Impact of current Shipping challenges on global trade and economy

Solution: 3 ways to increase efficiency

The supply chain disruptions are an indication of what ails the shipping industry at large and will most likely persist beyond Covid-19. This calls for long-term planning. Maritime consultant Drewry suggests three solutions, which cannot work without the entire supply chain coming together. They are:      

  1. Ensure greater transparency of port capacity and productivity to catch early warning signs
  2. Urge shippers to act on the early warning signs and re-route cargo early. Re-routing means additional expense, so this might call for some form of financial incentive, Drewry suggests   
  3. Encourage carriers to proactively adjust schedules early and refrain from cut-and-run responses 

To make these suggestions action, several tech companies are offering digital solutions to shippers and carriers. These include:

  • Port Intel, an online port congestion report service Launched on March 15, informs its subscribers when their ships are anchored near congested ports and helps them look for alternative routes.
  • Port technology provider Portchain’s berth optimisation software provides data on berthing capacity at ports.
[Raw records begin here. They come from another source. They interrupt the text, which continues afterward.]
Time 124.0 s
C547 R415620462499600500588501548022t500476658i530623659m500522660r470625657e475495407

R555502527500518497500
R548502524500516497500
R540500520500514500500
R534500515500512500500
This helps carriers plan ahead and share accurate schedule details with ports, which can optimise their berthing and equipment utilisation as a result. Portchain counts several ports in Europe and Asia as well as leading carrier Hapag-Lloyd among its customers.
  • Non-profit Digital Container Shipping Association’s (DCSA) Track & Trace (T&T) standards offer shippers real-time, cross-carrier data on the status of their cargo. The DCSA T&T standards have been adopted by most of the association’s carrier members including MSC, Ocean Network Express (ONE), CMA CGM, Yang Ming and Evergreen.
  • Port of Singapore Authority’s (PSA) cargo solutions, such as “Priority Discharge” for time-sensitive cargo, “Top Stowage” and “Express Delivery” for shipments requiring expedited discharge and delivery, “Flexi-Alerts” email or SMS service for timely updates on vessel arrival and departure, load and discharge times, and so on.        

From the suggestions and solutions mentioned above and from UNCTAD, it is clear that a permanent fix for the current problem lies in increased digitisation of shipping services and improved communication between supply chain partners.

When will the situation normalise?

Not until 2022, by most accounts. Port and container shortages are expected to persist through 2021, lessening in degree with the passing months. Freight rates will likely stay high till 2022, according to Drewry’s latest Container Forecaster report. It tallied the collective operational profit for shipping lines in 2020 to be $26.6 billion, the highest it has recorded, and predicted that this record might be eclipsed in 2021. Freight rates might start easing up in 2022 but are expected to stay elevated till 2023, the report added.